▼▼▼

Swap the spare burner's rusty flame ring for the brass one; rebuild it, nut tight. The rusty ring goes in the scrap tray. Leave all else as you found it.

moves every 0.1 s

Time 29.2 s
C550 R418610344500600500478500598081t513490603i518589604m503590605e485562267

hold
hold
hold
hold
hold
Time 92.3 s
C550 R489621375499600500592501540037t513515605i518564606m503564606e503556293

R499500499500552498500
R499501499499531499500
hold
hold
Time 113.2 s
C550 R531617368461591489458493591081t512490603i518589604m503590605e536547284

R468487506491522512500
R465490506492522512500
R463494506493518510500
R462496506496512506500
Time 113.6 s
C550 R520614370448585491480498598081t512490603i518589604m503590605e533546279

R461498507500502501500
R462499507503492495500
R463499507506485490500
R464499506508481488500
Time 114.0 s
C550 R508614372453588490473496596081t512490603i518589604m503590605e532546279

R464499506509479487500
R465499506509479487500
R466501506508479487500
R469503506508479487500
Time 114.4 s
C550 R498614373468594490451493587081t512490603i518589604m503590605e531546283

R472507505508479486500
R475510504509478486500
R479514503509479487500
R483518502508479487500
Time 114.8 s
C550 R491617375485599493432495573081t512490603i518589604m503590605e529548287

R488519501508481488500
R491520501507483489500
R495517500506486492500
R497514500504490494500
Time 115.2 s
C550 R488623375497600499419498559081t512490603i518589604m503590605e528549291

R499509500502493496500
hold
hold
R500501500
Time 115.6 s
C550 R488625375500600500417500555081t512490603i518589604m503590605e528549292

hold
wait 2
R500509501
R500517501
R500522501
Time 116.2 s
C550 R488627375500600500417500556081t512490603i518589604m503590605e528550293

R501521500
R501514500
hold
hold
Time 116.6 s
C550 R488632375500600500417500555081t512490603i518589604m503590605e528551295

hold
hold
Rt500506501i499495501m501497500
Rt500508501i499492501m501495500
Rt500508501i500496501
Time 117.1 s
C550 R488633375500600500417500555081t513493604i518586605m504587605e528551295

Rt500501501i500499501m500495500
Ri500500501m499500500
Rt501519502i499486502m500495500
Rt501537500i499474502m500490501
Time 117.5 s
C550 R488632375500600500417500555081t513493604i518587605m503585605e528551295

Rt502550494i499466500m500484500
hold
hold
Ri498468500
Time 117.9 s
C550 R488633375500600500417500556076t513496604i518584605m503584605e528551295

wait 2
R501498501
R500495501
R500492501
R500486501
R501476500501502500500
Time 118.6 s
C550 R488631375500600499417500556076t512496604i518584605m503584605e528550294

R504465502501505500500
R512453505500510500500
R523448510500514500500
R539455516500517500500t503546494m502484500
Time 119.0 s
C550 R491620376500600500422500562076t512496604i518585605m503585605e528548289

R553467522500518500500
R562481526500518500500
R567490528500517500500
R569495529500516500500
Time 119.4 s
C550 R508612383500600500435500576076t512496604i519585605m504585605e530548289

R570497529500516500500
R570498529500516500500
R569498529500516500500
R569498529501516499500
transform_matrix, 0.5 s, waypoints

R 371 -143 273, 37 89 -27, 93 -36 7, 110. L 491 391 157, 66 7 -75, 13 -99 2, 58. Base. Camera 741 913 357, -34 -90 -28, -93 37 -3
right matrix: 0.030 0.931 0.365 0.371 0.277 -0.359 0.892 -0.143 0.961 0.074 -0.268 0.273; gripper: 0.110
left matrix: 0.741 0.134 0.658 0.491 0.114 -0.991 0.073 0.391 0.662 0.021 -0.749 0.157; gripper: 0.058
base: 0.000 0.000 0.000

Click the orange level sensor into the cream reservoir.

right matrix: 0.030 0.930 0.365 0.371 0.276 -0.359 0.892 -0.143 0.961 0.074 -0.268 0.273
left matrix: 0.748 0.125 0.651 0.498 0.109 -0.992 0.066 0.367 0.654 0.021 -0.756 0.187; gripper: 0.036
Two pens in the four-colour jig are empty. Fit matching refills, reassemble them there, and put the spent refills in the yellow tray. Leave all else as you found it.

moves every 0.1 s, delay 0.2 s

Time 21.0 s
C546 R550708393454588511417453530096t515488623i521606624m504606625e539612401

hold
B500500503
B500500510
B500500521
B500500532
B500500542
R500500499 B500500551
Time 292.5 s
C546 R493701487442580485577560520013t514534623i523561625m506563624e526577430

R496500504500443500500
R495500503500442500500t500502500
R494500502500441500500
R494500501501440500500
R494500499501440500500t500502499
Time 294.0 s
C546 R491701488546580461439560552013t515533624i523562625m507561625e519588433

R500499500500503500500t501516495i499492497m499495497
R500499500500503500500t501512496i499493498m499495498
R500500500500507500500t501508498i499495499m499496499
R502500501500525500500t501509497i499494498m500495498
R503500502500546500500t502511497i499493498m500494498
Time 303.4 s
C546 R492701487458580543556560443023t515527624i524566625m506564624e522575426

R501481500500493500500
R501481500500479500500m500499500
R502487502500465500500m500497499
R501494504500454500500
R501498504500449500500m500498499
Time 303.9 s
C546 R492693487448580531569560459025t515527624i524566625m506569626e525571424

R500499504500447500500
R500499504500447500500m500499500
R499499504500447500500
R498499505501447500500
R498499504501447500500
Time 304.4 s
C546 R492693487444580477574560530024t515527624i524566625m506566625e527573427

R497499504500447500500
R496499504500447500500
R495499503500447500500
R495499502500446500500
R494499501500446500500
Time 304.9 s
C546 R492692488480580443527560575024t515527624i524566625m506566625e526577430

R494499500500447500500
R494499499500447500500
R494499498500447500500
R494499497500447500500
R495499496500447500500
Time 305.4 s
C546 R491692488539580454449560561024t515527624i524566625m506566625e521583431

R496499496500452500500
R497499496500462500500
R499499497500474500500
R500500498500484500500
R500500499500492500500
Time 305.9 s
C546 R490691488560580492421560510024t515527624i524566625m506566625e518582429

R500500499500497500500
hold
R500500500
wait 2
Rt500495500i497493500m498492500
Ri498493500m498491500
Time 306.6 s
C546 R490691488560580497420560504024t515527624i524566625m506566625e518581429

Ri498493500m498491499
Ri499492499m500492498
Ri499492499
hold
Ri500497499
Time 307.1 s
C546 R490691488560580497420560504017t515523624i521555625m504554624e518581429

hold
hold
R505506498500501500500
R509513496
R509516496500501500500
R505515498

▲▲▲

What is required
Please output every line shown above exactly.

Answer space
Swap the spare burner's rusty flame ring for the brass one; rebuild it, nut tight. The rusty ring goes in the scrap tray. Leave all else as you found it.

moves every 0.1 s

Time 29.2 s
C550 R418610344500600500478500598081t513490603i518589604m503590605e485562267

hold
hold
hold
hold
hold
Time 92.3 s
C550 R489621375499600500592501540037t513515605i518564606m503564606e503556293

R499500499500552498500
R499501499499531499500
hold
hold
Time 113.2 s
C550 R531617368461591489458493591081t512490603i518589604m503590605e536547284

R468487506491522512500
R465490506492522512500
R463494506493518510500
R462496506496512506500
Time 113.6 s
C550 R520614370448585491480498598081t512490603i518589604m503590605e533546279

R461498507500502501500
R462499507503492495500
R463499507506485490500
R464499506508481488500
Time 114.0 s
C550 R508614372453588490473496596081t512490603i518589604m503590605e532546279

R464499506509479487500
R465499506509479487500
R466501506508479487500
R469503506508479487500
Time 114.4 s
C550 R498614373468594490451493587081t512490603i518589604m503590605e531546283

R472507505508479486500
R475510504509478486500
R479514503509479487500
R483518502508479487500
Time 114.8 s
C550 R491617375485599493432495573081t512490603i518589604m503590605e529548287

R488519501508481488500
R491520501507483489500
R495517500506486492500
R497514500504490494500
Time 115.2 s
C550 R488623375497600499419498559081t512490603i518589604m503590605e528549291

R499509500502493496500
hold
hold
R500501500
Time 115.6 s
C550 R488625375500600500417500555081t512490603i518589604m503590605e528549292

hold
wait 2
R500509501
R500517501
R500522501
Time 116.2 s
C550 R488627375500600500417500556081t512490603i518589604m503590605e528550293

R501521500
R501514500
hold
hold
Time 116.6 s
C550 R488632375500600500417500555081t512490603i518589604m503590605e528551295

hold
hold
Rt500506501i499495501m501497500
Rt500508501i499492501m501495500
Rt500508501i500496501
Time 117.1 s
C550 R488633375500600500417500555081t513493604i518586605m504587605e528551295

Rt500501501i500499501m500495500
Ri500500501m499500500
Rt501519502i499486502m500495500
Rt501537500i499474502m500490501
Time 117.5 s
C550 R488632375500600500417500555081t513493604i518587605m503585605e528551295

Rt502550494i499466500m500484500
hold
hold
Ri498468500
Time 117.9 s
C550 R488633375500600500417500556076t513496604i518584605m503584605e528551295

wait 2
R501498501
R500495501
R500492501
R500486501
R501476500501502500500
Time 118.6 s
C550 R488631375500600499417500556076t512496604i518584605m503584605e528550294

R504465502501505500500
R512453505500510500500
R523448510500514500500
R539455516500517500500t503546494m502484500
Time 119.0 s
C550 R491620376500600500422500562076t512496604i518585605m503585605e528548289

R553467522500518500500
R562481526500518500500
R567490528500517500500
R569495529500516500500
Time 119.4 s
C550 R508612383500600500435500576076t512496604i519585605m504585605e530548289

R570497529500516500500
R570498529500516500500
R569498529500516500500
R569498529501516499500
transform_matrix, 0.5 s, waypoints

R 371 -143 273, 37 89 -27, 93 -36 7, 110. L 491 391 157, 66 7 -75, 13 -99 2, 58. Base. Camera 741 913 357, -34 -90 -28, -93 37 -3
right matrix: 0.030 0.931 0.365 0.371 0.277 -0.359 0.892 -0.143 0.961 0.074 -0.268 0.273; gripper: 0.110
left matrix: 0.741 0.134 0.658 0.491 0.114 -0.991 0.073 0.391 0.662 0.021 -0.749 0.157; gripper: 0.058
base: 0.000 0.000 0.000

Click the orange level sensor into the cream reservoir.

right matrix: 0.030 0.930 0.365 0.371 0.276 -0.359 0.892 -0.143 0.961 0.074 -0.268 0.273
left matrix: 0.748 0.125 0.651 0.498 0.109 -0.992 0.066 0.367 0.654 0.021 -0.756 0.187; gripper: 0.036
Two pens in the four-colour jig are empty. Fit matching refills, reassemble them there, and put the spent refills in the yellow tray. Leave all else as you found it.

moves every 0.1 s, delay 0.2 s

Time 21.0 s
C546 R550708393454588511417453530096t515488623i521606624m504606625e539612401

hold
B500500503
B500500510
B500500521
B500500532
B500500542
R500500499 B500500551
Time 292.5 s
C546 R493701487442580485577560520013t514534623i523561625m506563624e526577430

R496500504500443500500
R495500503500442500500t500502500
R494500502500441500500
R494500501501440500500
R494500499501440500500t500502499
Time 294.0 s
C546 R491701488546580461439560552013t515533624i523562625m507561625e519588433

R500499500500503500500t501516495i499492497m499495497
R500499500500503500500t501512496i499493498m499495498
R500500500500507500500t501508498i499495499m499496499
R502500501500525500500t501509497i499494498m500495498
R503500502500546500500t502511497i499493498m500494498
Time 303.4 s
C546 R492701487458580543556560443023t515527624i524566625m506564624e522575426

R501481500500493500500
R501481500500479500500m500499500
R502487502500465500500m500497499
R501494504500454500500
R501498504500449500500m500498499
Time 303.9 s
C546 R492693487448580531569560459025t515527624i524566625m506569626e525571424

R500499504500447500500
R500499504500447500500m500499500
R499499504500447500500
R498499505501447500500
R498499504501447500500
Time 304.4 s
C546 R492693487444580477574560530024t515527624i524566625m506566625e527573427

R497499504500447500500
R496499504500447500500
R495499503500447500500
R495499502500446500500
R494499501500446500500
Time 304.9 s
C546 R492692488480580443527560575024t515527624i524566625m506566625e526577430

R494499500500447500500
R494499499500447500500
R494499498500447500500
R494499497500447500500
R495499496500447500500
Time 305.4 s
C546 R491692488539580454449560561024t515527624i524566625m506566625e521583431

R496499496500452500500
R497499496500462500500
R499499497500474500500
R500500498500484500500
R500500499500492500500
Time 305.9 s
C546 R490691488560580492421560510024t515527624i524566625m506566625e518582429

R500500499500497500500
hold
R500500500
wait 2
Rt500495500i497493500m498492500
Ri498493500m498491500
Time 306.6 s
C546 R490691488560580497420560504024t515527624i524566625m506566625e518581429

Ri498493500m498491499
Ri499492499m500492498
Ri499492499
hold
Ri500497499
Time 307.1 s
C546 R490691488560580497420560504017t515523624i521555625m504554624e518581429

hold
hold
R505506498500501500500
R509513496
R509516496500501500500
R505515498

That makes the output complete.